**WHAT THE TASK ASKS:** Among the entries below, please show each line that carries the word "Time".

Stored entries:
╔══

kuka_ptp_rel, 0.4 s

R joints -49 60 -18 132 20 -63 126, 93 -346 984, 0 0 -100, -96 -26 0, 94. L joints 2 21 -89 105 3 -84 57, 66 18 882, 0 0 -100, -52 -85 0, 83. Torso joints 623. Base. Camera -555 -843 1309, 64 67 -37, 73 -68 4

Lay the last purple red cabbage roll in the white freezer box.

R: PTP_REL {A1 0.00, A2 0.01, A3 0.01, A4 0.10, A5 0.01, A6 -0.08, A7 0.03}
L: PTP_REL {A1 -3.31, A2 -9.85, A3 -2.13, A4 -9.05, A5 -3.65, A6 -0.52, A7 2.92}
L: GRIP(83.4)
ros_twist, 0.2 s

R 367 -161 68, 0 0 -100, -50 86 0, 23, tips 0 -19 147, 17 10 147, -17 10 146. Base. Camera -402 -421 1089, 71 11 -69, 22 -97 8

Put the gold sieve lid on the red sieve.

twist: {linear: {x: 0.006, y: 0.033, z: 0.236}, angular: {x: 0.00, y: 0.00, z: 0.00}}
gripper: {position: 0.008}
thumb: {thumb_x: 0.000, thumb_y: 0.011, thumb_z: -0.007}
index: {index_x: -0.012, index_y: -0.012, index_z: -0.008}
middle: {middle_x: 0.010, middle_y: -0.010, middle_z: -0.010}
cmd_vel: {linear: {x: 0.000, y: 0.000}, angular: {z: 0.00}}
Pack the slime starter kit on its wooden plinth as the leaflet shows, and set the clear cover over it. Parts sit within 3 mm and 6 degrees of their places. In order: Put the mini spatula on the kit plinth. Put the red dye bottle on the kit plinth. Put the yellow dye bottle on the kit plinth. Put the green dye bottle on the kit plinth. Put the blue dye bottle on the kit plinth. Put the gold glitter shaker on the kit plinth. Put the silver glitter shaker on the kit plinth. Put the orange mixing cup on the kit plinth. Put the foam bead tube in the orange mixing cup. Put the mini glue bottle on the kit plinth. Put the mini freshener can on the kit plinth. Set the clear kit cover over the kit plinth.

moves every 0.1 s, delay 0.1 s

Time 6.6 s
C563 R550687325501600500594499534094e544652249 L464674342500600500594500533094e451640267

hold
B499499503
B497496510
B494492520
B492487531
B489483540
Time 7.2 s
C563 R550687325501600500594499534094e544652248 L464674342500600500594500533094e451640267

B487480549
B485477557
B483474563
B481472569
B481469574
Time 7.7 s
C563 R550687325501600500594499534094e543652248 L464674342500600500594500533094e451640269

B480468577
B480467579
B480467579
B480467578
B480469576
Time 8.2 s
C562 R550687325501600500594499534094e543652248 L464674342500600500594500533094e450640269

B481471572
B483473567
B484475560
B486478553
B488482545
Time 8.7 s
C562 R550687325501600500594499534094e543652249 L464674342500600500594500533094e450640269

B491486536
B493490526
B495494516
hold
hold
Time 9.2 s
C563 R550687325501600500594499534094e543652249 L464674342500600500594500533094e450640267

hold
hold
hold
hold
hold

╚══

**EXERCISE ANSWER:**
Time 6.6 s
Time 7.2 s
Time 7.7 s
Time 8.2 s
Time 8.7 s
Time 9.2 s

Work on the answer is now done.